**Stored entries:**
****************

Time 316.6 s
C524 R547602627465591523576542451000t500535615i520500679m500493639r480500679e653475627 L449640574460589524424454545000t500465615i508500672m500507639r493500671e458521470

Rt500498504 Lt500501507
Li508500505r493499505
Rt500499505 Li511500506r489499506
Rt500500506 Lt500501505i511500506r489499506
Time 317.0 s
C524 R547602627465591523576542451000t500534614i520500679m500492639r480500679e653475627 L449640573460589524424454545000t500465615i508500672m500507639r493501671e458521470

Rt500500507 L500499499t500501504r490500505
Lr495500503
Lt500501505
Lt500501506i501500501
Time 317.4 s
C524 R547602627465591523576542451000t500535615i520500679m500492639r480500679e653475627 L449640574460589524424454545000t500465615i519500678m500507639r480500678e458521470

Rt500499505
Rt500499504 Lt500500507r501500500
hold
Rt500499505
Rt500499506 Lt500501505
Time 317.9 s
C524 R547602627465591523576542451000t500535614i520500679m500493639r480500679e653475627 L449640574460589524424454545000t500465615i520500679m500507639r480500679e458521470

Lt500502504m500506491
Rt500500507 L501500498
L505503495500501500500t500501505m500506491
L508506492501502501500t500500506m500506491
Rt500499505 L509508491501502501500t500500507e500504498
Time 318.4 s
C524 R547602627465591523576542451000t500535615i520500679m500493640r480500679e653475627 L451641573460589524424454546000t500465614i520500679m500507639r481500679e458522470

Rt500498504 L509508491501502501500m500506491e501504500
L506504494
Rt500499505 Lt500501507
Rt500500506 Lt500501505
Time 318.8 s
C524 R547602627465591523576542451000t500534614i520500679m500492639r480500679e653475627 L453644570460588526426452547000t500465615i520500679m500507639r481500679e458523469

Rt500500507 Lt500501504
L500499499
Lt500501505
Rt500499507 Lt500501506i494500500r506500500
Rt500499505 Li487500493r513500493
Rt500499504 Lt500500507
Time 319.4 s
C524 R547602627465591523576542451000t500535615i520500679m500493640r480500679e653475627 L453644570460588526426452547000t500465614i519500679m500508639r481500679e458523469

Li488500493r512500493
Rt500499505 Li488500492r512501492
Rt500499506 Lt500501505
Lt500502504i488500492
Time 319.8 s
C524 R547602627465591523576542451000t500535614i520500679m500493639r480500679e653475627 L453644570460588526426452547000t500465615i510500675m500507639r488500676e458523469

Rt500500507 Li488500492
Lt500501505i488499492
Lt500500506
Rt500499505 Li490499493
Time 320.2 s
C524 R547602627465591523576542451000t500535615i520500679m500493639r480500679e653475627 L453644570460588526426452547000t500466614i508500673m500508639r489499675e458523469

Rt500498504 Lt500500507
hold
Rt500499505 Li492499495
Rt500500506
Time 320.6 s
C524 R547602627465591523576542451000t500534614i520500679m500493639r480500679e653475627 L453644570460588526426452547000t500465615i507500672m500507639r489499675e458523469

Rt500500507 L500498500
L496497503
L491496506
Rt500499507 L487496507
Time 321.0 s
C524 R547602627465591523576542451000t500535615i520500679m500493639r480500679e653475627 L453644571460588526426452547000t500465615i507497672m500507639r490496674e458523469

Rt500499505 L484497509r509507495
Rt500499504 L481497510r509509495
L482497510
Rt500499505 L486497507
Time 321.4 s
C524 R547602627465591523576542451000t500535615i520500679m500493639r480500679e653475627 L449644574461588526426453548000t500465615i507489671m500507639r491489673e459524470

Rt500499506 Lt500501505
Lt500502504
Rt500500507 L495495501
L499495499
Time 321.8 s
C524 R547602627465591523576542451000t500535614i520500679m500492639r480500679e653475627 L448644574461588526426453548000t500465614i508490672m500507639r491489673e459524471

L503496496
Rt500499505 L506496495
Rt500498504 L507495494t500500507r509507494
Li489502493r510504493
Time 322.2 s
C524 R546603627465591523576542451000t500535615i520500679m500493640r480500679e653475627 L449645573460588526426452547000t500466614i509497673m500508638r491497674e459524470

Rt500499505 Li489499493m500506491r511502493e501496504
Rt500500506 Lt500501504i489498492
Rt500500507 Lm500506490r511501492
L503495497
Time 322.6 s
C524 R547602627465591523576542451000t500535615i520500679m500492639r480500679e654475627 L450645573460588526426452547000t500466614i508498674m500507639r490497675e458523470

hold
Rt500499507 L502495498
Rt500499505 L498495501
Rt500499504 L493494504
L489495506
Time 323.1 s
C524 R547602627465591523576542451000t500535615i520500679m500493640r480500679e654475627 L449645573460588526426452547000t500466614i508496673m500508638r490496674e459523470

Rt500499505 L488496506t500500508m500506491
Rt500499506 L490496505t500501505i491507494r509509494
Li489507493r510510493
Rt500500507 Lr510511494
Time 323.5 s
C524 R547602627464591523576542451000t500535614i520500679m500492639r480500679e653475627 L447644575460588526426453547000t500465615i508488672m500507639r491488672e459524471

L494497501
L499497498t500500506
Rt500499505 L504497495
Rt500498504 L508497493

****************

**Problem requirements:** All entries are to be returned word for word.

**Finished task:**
Time 316.6 s
C524 R547602627465591523576542451000t500535615i520500679m500493639r480500679e653475627 L449640574460589524424454545000t500465615i508500672m500507639r493500671e458521470

Rt500498504 Lt500501507
Li508500505r493499505
Rt500499505 Li511500506r489499506
Rt500500506 Lt500501505i511500506r489499506
Time 317.0 s
C524 R547602627465591523576542451000t500534614i520500679m500492639r480500679e653475627 L449640573460589524424454545000t500465615i508500672m500507639r493501671e458521470

Rt500500507 L500499499t500501504r490500505
Lr495500503
Lt500501505
Lt500501506i501500501
Time 317.4 s
C524 R547602627465591523576542451000t500535615i520500679m500492639r480500679e653475627 L449640574460589524424454545000t500465615i519500678m500507639r480500678e458521470

Rt500499505
Rt500499504 Lt500500507r501500500
hold
Rt500499505
Rt500499506 Lt500501505
Time 317.9 s
C524 R547602627465591523576542451000t500535614i520500679m500493639r480500679e653475627 L449640574460589524424454545000t500465615i520500679m500507639r480500679e458521470

Lt500502504m500506491
Rt500500507 L501500498
L505503495500501500500t500501505m500506491
L508506492501502501500t500500506m500506491
Rt500499505 L509508491501502501500t500500507e500504498
Time 318.4 s
C524 R547602627465591523576542451000t500535615i520500679m500493640r480500679e653475627 L451641573460589524424454546000t500465614i520500679m500507639r481500679e458522470

Rt500498504 L509508491501502501500m500506491e501504500
L506504494
Rt500499505 Lt500501507
Rt500500506 Lt500501505
Time 318.8 s
C524 R547602627465591523576542451000t500534614i520500679m500492639r480500679e653475627 L453644570460588526426452547000t500465615i520500679m500507639r481500679e458523469

Rt500500507 Lt500501504
L500499499
Lt500501505
Rt500499507 Lt500501506i494500500r506500500
Rt500499505 Li487500493r513500493
Rt500499504 Lt500500507
Time 319.4 s
C524 R547602627465591523576542451000t500535615i520500679m500493640r480500679e653475627 L453644570460588526426452547000t500465614i519500679m500508639r481500679e458523469

Li488500493r512500493
Rt500499505 Li488500492r512501492
Rt500499506 Lt500501505
Lt500502504i488500492
Time 319.8 s
C524 R547602627465591523576542451000t500535614i520500679m500493639r480500679e653475627 L453644570460588526426452547000t500465615i510500675m500507639r488500676e458523469

Rt500500507 Li488500492
Lt500501505i488499492
Lt500500506
Rt500499505 Li490499493
Time 320.2 s
C524 R547602627465591523576542451000t500535615i520500679m500493639r480500679e653475627 L453644570460588526426452547000t500466614i508500673m500508639r489499675e458523469

Rt500498504 Lt500500507
hold
Rt500499505 Li492499495
Rt500500506
Time 320.6 s
C524 R547602627465591523576542451000t500534614i520500679m500493639r480500679e653475627 L453644570460588526426452547000t500465615i507500672m500507639r489499675e458523469

Rt500500507 L500498500
L496497503
L491496506
Rt500499507 L487496507
Time 321.0 s
C524 R547602627465591523576542451000t500535615i520500679m500493639r480500679e653475627 L453644571460588526426452547000t500465615i507497672m500507639r490496674e458523469

Rt500499505 L484497509r509507495
Rt500499504 L481497510r509509495
L482497510
Rt500499505 L486497507
Time 321.4 s
C524 R547602627465591523576542451000t500535615i520500679m500493639r480500679e653475627 L449644574461588526426453548000t500465615i507489671m500507639r491489673e459524470

Rt500499506 Lt500501505
Lt500502504
Rt500500507 L495495501
L499495499
Time 321.8 s
C524 R547602627465591523576542451000t500535614i520500679m500492639r480500679e653475627 L448644574461588526426453548000t500465614i508490672m500507639r491489673e459524471

L503496496
Rt500499505 L506496495
Rt500498504 L507495494t500500507r509507494
Li489502493r510504493
Time 322.2 s
C524 R546603627465591523576542451000t500535615i520500679m500493640r480500679e653475627 L449645573460588526426452547000t500466614i509497673m500508638r491497674e459524470

Rt500499505 Li489499493m500506491r511502493e501496504
Rt500500506 Lt500501504i489498492
Rt500500507 Lm500506490r511501492
L503495497
Time 322.6 s
C524 R547602627465591523576542451000t500535615i520500679m500492639r480500679e654475627 L450645573460588526426452547000t500466614i508498674m500507639r490497675e458523470

hold
Rt500499507 L502495498
Rt500499505 L498495501
Rt500499504 L493494504
L489495506
Time 323.1 s
C524 R547602627465591523576542451000t500535615i520500679m500493640r480500679e654475627 L449645573460588526426452547000t500466614i508496673m500508638r490496674e459523470

Rt500499505 L488496506t500500508m500506491
Rt500499506 L490496505t500501505i491507494r509509494
Li489507493r510510493
Rt500500507 Lr510511494
Time 323.5 s
C524 R547602627464591523576542451000t500535614i520500679m500492639r480500679e653475627 L447644575460588526426453547000t500465615i508488672m500507639r491488672e459524471

L494497501
L499497498t500500506
Rt500499505 L504497495
Rt500498504 L508497493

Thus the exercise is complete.